Anggota Polisi Terlibat Jual Beli Ginjal: Kapolri: Proses Pidana, Kami tak Pernah Ragu!
Jual beli ginjal bagian dari perdagangan orang (TPPO)
REPUBLIKA.CO.ID, JAKARTA -- Kapolri Jenderal Polisi Listyo Sigit Prabowo menegaskan bahwa pihaknya tidak pernah ragu menindak oknum anggota kepolisian yang melakukan tindak pidana, termasuk dalam kasus sindikat jual beli ginjal.
"Baik sindikatnya maupun oknum Polri-nya sendiri kami proses, kami proses pidana. Kalau masalah itu kami nggak pernah ragu-ragu," tegas Kapolri ditemui saat menghadiri acara Pembekalan Calon Perwira Remaja TNI/Polri 2023 oleh Wakil Presiden Ma'ruf Amin di Jakarta, Jumat.
Kapolri menyampaikan bahwa jajarannya terbuka dalam memproses kasus sindikat jual beli ginjal dan oknum aparat yang terlibat melindungi sindikat tersebut.
"Kan kami proses, makanya kami sampaikan toh, bahwa selain ada sindikat terus kemudian ada oknum Polri yang saat itu dimintakan tolong oleh sindikat untuk minta perlindungan dengan harapan kasusnya dihentikan, namun kan semua kami proses," jelasnya.
Sebelumnya, Direktur Reserse Kriminal Umum Polda Metro Jaya Kombes PolisiHengki Haryadi mengungkapperan aparat Imigrasi dan Polri dari 12 orang tersangka kasus perdagangan ginjal di Kecamatan Tarumajaya, Bekasi, Jawa Barat.
"Tersangka dari pihak imigrasi berinisial AH alias A (37), sedangkan dari pihak Polri berinisial M alias D (48) yang berpangkat Aipda," kata Hengki dalam konferensi pers di Jakarta, Kamis (20/7).
Hengki menjelaskan AH yang bekerja di Imigrasi Bandara Ngurah Rai, Bali, berperan membantu meloloskan korban saat pemeriksaan imigrasi.
Oknum AH mendapatkan imbalan uang Rp3,2 juta hingga Rp3,5 juta per orang.
Hengki menjelaskan terhadap tersangka AH alias A dikenakan Pasal 8 ayat (1) Undang-Undang Republik Indonesia Nomor 21 Tahun 2007 Tentang Pemberantasan Tindak Pidana Perdagangan Orang.
Sedangkan Aipda M berperan menyuruh tersangka mematikan ponsel, menyarankan membuang handphone, dan mengganti nomor baru tersangka, serta menyuruh untuk berpindah-pindah penginapan.

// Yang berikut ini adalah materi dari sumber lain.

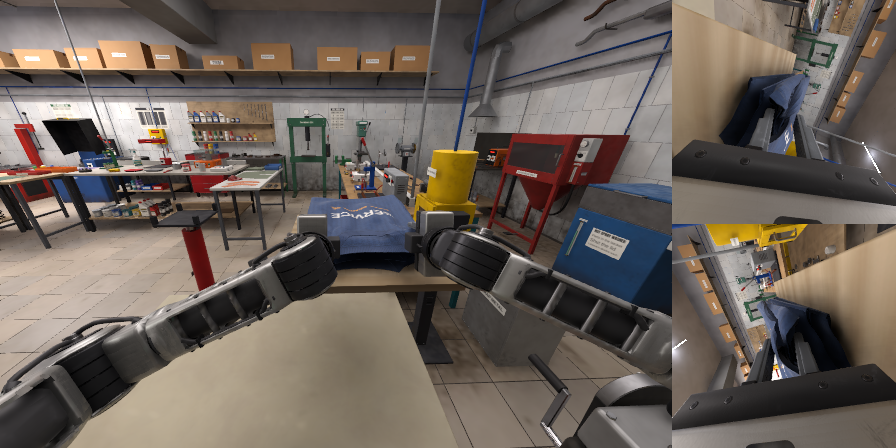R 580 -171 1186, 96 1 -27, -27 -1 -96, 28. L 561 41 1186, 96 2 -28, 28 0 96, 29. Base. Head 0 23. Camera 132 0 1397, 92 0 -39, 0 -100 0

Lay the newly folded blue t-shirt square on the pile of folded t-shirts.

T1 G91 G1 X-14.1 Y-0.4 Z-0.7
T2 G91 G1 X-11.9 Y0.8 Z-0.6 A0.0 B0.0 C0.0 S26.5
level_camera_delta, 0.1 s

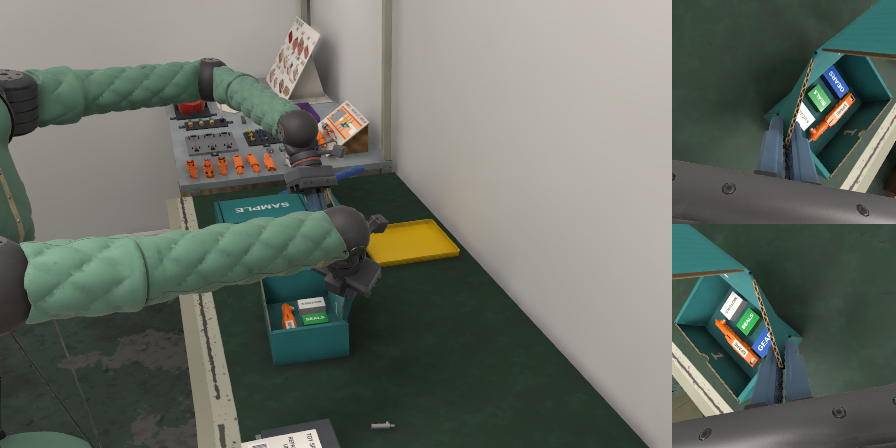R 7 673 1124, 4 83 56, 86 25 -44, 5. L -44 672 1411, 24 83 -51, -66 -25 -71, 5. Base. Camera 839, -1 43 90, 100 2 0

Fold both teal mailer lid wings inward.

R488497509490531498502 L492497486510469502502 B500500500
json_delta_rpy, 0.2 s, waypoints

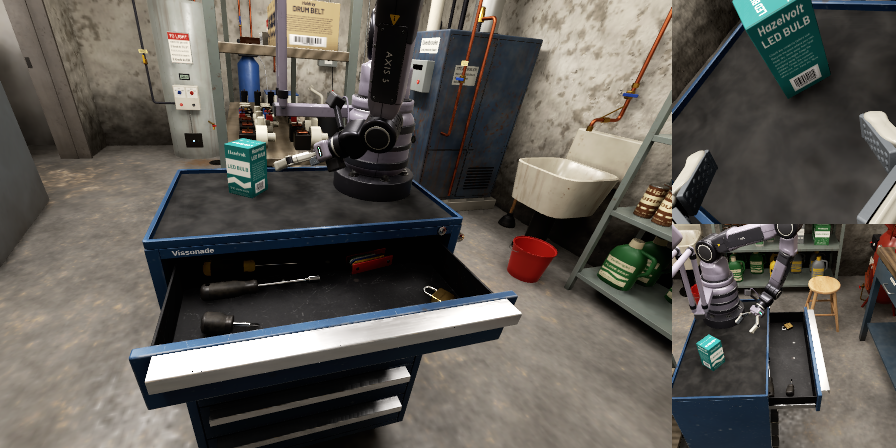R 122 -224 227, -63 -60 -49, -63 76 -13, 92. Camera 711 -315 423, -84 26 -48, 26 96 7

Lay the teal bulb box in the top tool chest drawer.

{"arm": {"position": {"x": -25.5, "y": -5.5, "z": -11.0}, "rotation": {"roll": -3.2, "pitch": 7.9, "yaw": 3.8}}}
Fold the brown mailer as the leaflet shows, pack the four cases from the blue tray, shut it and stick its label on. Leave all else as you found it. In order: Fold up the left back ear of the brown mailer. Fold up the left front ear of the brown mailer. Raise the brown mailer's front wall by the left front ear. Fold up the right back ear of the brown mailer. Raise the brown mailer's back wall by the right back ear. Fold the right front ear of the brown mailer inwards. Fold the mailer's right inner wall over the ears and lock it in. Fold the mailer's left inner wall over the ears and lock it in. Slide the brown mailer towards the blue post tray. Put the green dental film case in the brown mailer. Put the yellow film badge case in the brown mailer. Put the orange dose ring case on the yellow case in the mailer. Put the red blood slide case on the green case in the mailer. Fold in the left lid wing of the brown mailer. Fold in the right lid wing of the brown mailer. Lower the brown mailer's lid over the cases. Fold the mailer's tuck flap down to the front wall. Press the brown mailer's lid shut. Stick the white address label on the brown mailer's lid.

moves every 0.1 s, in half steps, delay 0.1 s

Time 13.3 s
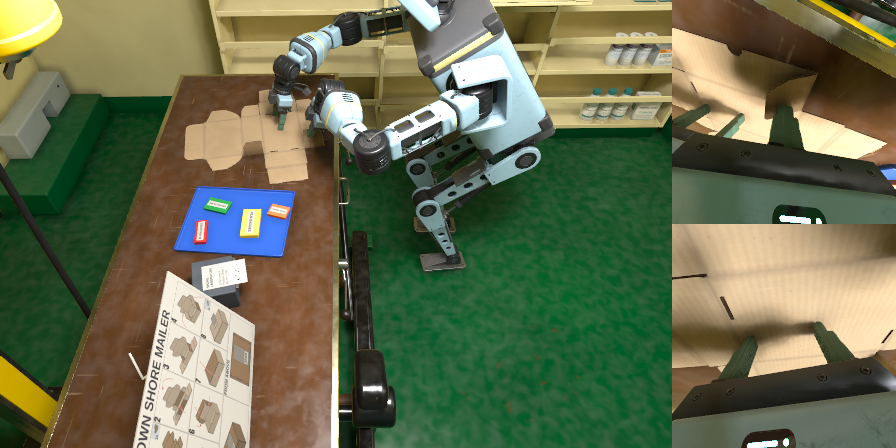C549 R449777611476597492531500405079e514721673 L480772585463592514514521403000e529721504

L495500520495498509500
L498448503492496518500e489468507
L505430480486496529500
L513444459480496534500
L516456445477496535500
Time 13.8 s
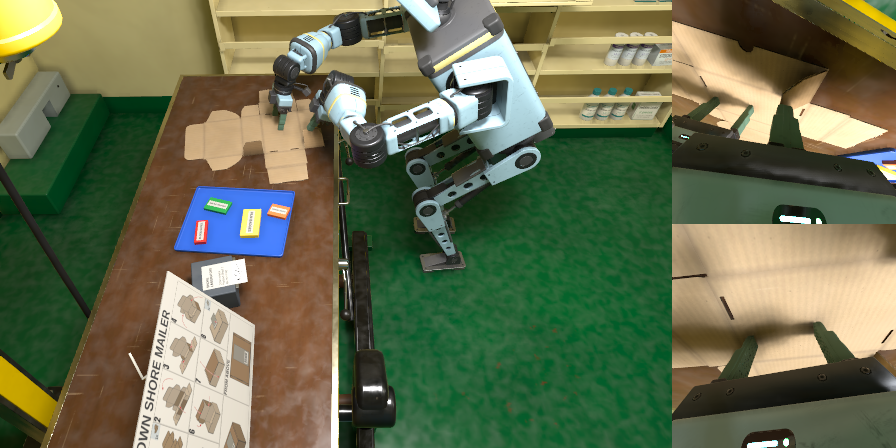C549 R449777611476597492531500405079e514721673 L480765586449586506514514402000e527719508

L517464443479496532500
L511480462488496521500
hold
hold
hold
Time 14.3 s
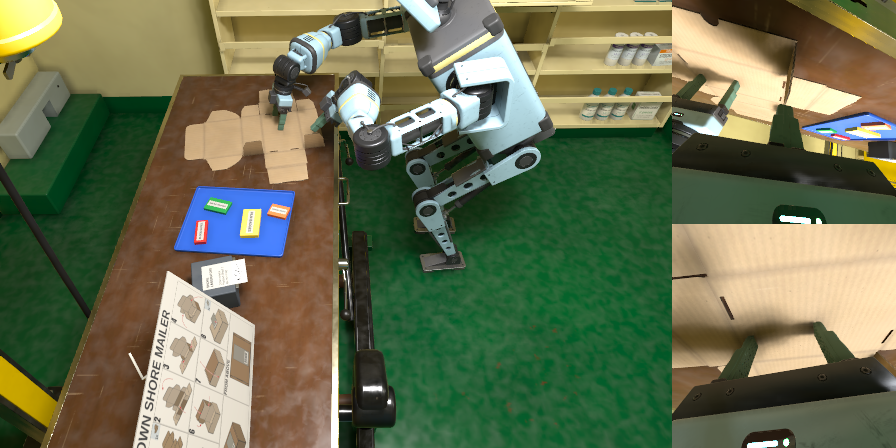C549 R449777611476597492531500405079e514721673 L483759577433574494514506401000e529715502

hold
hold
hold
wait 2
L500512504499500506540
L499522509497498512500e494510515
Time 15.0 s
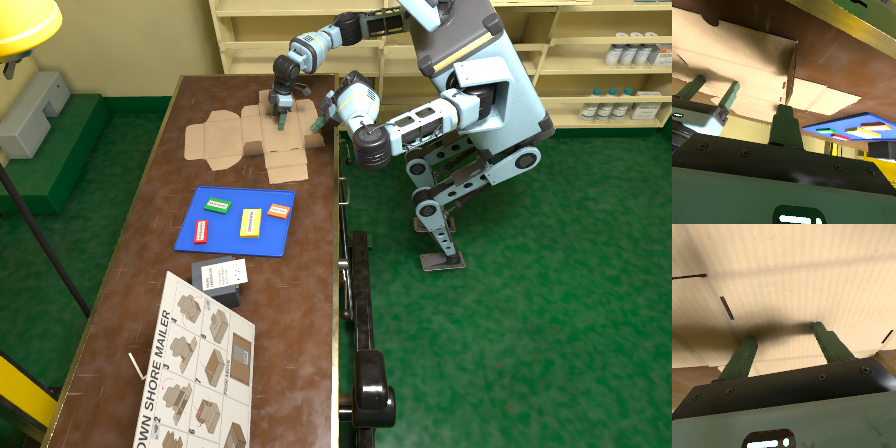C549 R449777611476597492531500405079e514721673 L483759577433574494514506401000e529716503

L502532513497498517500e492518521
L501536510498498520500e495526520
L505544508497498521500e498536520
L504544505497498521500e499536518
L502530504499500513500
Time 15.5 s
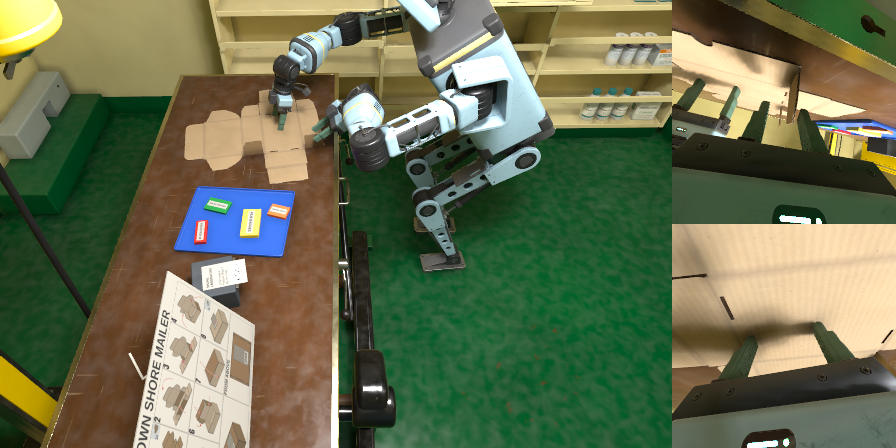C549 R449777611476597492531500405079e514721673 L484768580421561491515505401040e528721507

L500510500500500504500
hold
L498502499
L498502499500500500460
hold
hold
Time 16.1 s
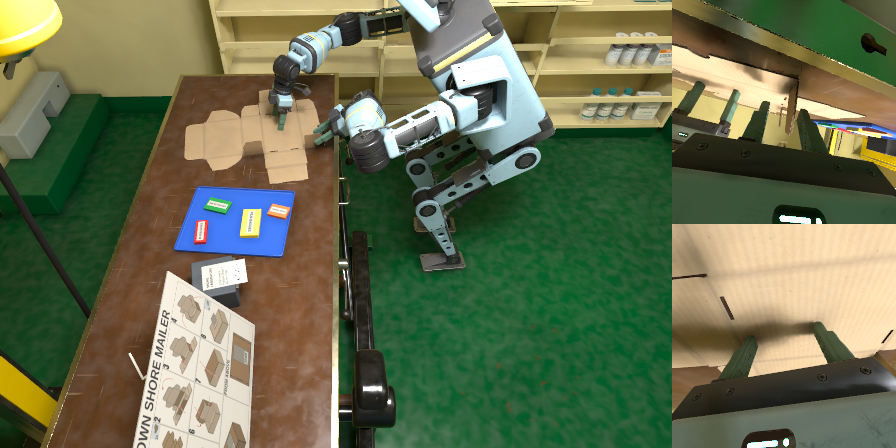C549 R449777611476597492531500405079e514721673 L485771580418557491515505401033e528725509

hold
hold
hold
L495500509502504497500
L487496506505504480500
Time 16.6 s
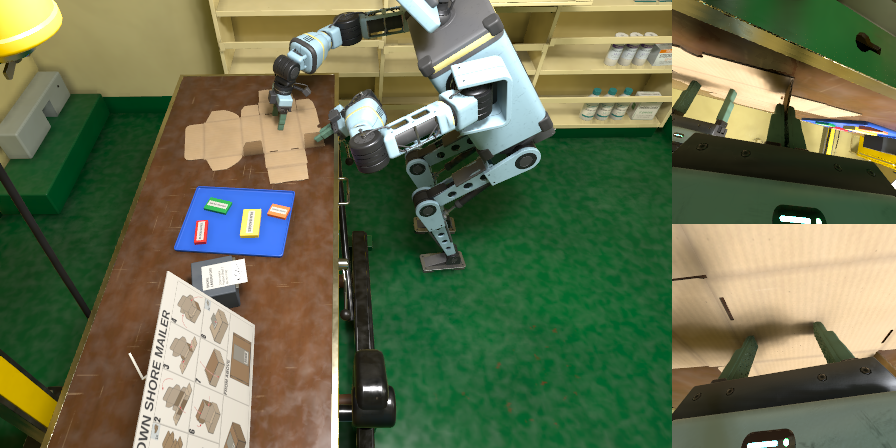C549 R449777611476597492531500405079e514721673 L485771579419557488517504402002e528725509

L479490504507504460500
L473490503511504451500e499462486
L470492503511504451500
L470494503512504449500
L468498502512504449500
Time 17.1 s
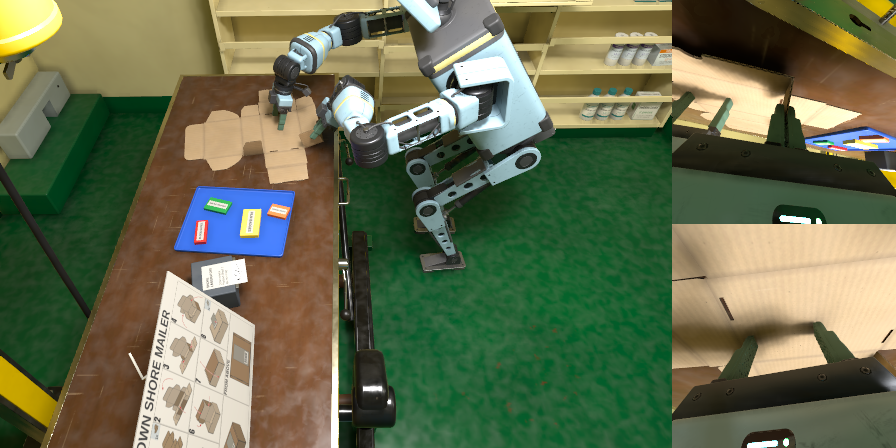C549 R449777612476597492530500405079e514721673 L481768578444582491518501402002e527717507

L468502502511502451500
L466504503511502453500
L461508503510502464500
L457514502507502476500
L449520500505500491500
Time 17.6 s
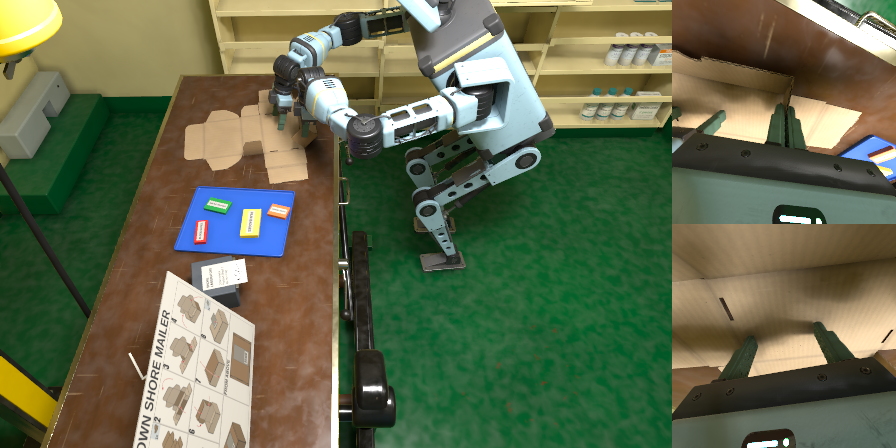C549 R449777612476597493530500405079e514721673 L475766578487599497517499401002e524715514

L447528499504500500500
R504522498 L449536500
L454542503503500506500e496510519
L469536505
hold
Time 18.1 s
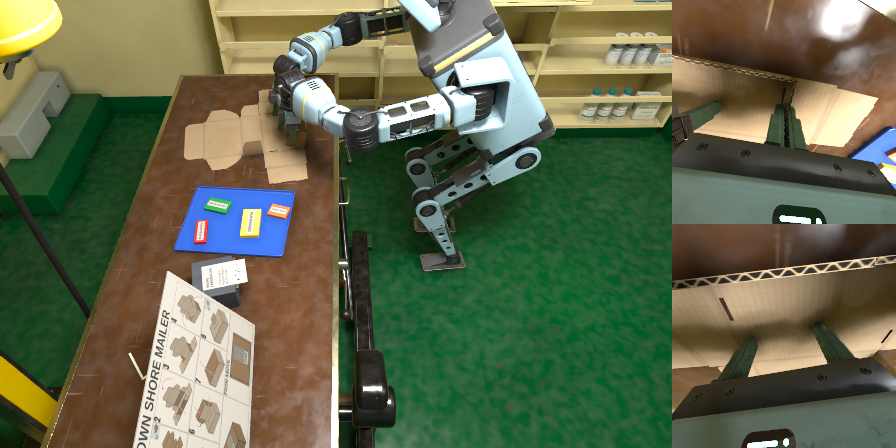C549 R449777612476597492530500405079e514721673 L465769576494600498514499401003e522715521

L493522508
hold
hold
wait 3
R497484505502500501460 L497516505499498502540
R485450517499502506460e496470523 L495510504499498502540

Menurut dia,Aipda M menerima uang Rp612 juta usai menjanjikan bisa melakukan pengurusan dan menyelesaikan perkara yang dialami oleh para tersangka.
Aipda M dikenakan Pasal 22 Undang-Undang Republik Indonesia Nomor 21 Tahun 2007 tentang Pemberantasan Tindak Pidana Perdagangan Orang juncto Pasal 221 ayat (1) ke 1 Kitab Undang-Undang Hukum Pidana tentang Obstruction of Justice (Perintangan Penyidikan).